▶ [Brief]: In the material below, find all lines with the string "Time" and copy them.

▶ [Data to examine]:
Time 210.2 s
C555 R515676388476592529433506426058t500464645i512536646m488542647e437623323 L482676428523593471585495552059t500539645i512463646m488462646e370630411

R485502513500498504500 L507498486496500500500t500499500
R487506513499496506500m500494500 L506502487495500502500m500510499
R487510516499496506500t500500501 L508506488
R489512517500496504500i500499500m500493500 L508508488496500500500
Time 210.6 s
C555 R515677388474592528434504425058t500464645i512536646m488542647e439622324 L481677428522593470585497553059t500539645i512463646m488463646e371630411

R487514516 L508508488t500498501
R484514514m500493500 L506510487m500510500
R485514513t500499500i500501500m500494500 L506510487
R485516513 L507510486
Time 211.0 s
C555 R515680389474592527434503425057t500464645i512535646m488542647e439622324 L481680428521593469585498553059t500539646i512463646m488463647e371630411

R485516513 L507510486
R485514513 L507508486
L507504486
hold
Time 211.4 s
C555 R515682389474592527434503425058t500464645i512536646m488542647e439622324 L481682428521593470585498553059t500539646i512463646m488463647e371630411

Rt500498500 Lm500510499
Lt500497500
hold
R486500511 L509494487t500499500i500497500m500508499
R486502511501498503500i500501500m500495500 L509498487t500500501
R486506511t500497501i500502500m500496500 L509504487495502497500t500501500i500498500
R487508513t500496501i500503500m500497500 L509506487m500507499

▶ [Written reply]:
Time 210.2 s
Time 210.6 s
Time 211.0 s
Time 211.4 s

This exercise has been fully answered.